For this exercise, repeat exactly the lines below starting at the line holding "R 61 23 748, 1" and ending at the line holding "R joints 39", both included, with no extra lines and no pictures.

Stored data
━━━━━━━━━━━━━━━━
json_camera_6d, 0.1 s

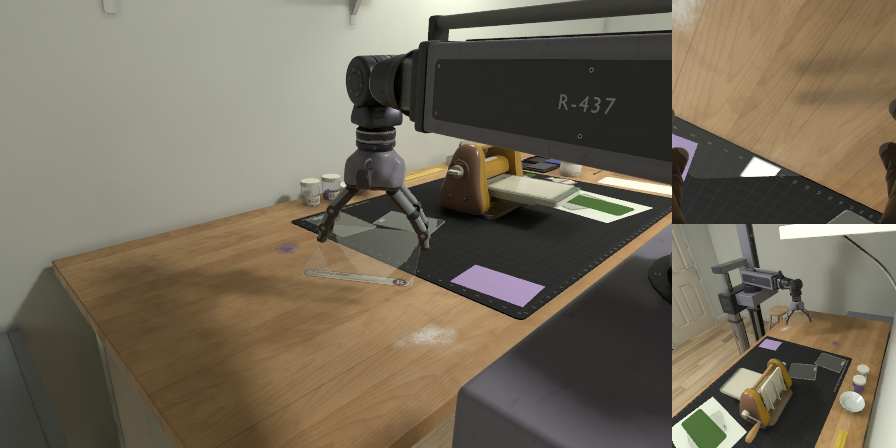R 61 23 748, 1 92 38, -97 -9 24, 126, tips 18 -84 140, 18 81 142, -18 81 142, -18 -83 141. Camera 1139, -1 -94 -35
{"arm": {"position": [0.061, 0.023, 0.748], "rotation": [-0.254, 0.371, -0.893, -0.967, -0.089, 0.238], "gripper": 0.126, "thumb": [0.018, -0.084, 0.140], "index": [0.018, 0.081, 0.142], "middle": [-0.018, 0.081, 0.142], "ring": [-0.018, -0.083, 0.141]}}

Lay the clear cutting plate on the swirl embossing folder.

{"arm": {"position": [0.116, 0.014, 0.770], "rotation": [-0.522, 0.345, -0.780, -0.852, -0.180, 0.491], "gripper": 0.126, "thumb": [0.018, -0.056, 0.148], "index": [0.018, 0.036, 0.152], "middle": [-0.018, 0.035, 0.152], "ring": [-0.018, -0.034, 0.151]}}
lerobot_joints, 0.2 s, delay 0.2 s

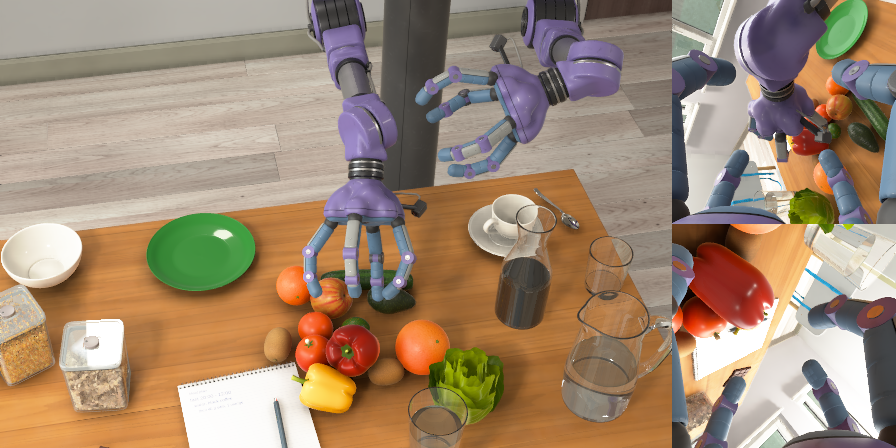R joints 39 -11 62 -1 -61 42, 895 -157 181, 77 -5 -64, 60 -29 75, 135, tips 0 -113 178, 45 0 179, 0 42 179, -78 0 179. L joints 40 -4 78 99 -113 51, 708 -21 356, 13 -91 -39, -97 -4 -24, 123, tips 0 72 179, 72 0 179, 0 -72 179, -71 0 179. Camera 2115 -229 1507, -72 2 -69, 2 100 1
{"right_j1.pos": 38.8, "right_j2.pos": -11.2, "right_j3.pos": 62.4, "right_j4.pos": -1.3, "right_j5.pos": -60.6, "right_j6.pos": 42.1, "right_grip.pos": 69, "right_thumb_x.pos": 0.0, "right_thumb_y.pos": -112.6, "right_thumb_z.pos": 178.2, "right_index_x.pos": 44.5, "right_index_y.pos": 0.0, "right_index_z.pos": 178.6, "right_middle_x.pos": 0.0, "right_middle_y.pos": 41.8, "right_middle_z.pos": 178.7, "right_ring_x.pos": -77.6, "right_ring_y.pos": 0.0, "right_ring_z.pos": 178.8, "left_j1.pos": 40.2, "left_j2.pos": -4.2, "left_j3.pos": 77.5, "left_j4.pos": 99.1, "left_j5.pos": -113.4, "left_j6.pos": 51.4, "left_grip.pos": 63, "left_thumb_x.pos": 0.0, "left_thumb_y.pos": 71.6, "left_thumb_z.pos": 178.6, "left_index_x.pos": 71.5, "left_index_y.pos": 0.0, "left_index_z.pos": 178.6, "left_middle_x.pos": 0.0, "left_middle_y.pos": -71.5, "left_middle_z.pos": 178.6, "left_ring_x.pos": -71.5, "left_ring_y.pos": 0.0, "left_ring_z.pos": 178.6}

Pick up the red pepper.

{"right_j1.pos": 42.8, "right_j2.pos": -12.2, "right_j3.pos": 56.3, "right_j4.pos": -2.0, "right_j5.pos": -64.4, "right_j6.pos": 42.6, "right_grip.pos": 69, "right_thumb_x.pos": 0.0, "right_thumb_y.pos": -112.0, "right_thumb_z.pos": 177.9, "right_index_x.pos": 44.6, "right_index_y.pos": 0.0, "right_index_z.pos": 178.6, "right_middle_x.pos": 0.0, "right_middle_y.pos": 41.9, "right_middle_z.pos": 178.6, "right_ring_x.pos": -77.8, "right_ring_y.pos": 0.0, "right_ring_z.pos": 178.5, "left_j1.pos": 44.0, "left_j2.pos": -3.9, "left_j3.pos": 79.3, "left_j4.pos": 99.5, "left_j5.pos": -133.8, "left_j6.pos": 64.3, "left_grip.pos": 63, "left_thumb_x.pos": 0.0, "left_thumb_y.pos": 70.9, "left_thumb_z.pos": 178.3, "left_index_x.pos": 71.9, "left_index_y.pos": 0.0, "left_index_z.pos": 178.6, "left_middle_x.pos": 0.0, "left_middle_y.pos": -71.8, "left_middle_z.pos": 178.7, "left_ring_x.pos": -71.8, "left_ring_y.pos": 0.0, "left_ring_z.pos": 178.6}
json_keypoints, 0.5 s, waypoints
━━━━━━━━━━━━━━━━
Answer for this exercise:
R 61 23 748, 1 92 38, -97 -9 24, 126, tips 18 -84 140, 18 81 142, -18 81 142, -18 -83 141. Camera 1139, -1 -94 -35
{"arm": {"position": [0.061, 0.023, 0.748], "rotation": [-0.254, 0.371, -0.893, -0.967, -0.089, 0.238], "gripper": 0.126, "thumb": [0.018, -0.084, 0.140], "index": [0.018, 0.081, 0.142], "middle": [-0.018, 0.081, 0.142], "ring": [-0.018, -0.083, 0.141]}}

Lay the clear cutting plate on the swirl embossing folder.

{"arm": {"position": [0.116, 0.014, 0.770], "rotation": [-0.522, 0.345, -0.780, -0.852, -0.180, 0.491], "gripper": 0.126, "thumb": [0.018, -0.056, 0.148], "index": [0.018, 0.036, 0.152], "middle": [-0.018, 0.035, 0.152], "ring": [-0.018, -0.034, 0.151]}}
lerobot_joints, 0.2 s, delay 0.2 s

R joints 39 -11 62 -1 -61 42, 895 -157 181, 77 -5 -64, 60 -29 75, 135, tips 0 -113 178, 45 0 179, 0 42 179, -78 0 179. L joints 40 -4 78 99 -113 51, 708 -21 356, 13 -91 -39, -97 -4 -24, 123, tips 0 72 179, 72 0 179, 0 -72 179, -71 0 179. Camera 2115 -229 1507, -72 2 -69, 2 100 1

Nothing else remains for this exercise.